Chisman Creek sits in York County, Virginia, where three abandoned sand and gravel pits received more than 500,000 tons of coal combustion residuals between 1957 and 1974. Those residuals came from the Yorktown Power Generating Station and included fly ash, bottom ash, and petroleum coke. Heavy metal contamination spread to groundwater, ponds, a freshwater tributary, and the Chisman Creek estuary. EPA added the site to the National Priorities List on September 8, 1983.
Seven contaminants of concern have been identified in groundwater at the site: arsenic, beryllium, chromium, copper, nickel, selenium, and vanadium. Surface water in the creek also showed vanadium, nickel, and sulfate. Drinking contaminated groundwater posed a risk to nearby residents, and the estuary faced threats from site runoff.
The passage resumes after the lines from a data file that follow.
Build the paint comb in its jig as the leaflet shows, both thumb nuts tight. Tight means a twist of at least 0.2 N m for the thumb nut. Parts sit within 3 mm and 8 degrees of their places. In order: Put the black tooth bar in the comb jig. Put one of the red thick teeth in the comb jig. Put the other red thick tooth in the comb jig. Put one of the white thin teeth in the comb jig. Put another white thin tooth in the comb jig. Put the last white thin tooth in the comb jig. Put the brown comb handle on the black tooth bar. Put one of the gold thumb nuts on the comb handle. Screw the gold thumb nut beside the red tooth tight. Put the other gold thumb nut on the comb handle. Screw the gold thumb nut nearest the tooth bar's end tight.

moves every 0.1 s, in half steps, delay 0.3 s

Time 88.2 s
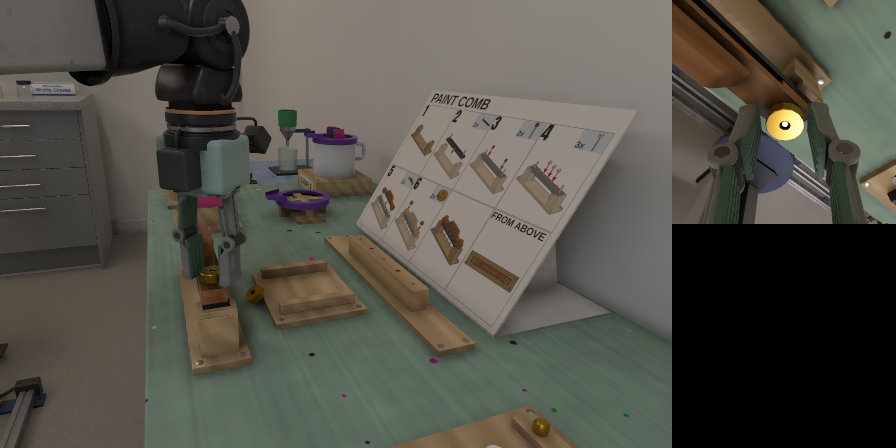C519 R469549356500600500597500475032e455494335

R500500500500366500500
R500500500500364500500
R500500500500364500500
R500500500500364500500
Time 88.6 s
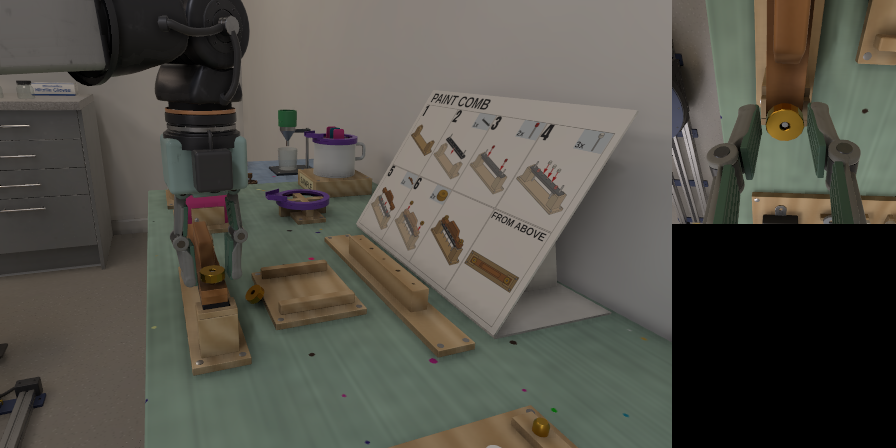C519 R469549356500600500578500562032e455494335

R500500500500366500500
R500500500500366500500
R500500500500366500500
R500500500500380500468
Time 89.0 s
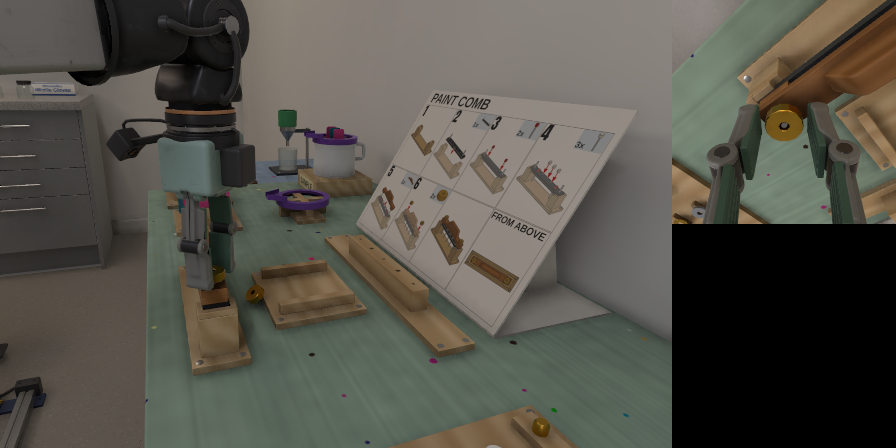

Virginia Power, now known as Dominion, agreed through a 1987 consent decree to carry out the cleanup. Work at the three disposal pits included extending public water lines to homes with contaminated wells, installing caps over the pits, and collecting and treating contaminated groundwater. Over 23 million gallons were treated on-site, and 64 million gallons were sent to a public treatment facility. Caps over the buried materials now prevent direct contact with residuals. Drainage modifications and water quality monitoring programs addressed the estuary and surface water. Long-term groundwater response actions began in April 1989 and continue today. A new feasibility study for the landfill and groundwater operable unit is underway, with a record of decision amendment estimated for completion between September and November 2028.
The site has been redeveloped into a 31-acre recreational complex with two parks, soccer fields, softball fields, ponds, marinas, and a County Memorial Tree Grove, all built into the protective caps. The complex opened in 1991. York County maintains the site under an agreement with Dominion. EPA's 2021 five-year review concluded that the cleanup is currently protective of human health and the environment. Human exposure is under control, and groundwater migration is stabilized with no unacceptable discharge to surface water. Institutional controls, including deed restrictions and zoning limits, remain in place. The next five-year review is scheduled between December 2026 and February 2027.
Community members can follow site progress through Community Update Factsheets, which EPA has released regularly through January 2024. Public notices about cleanup changes appear in The Virginian-Pilot. Administrative records are available at the York County Public Library in Yorktown, Virginia, and at the EPA Region 3 office in Philadelphia, Pennsylvania, with advance scheduling required at both locations.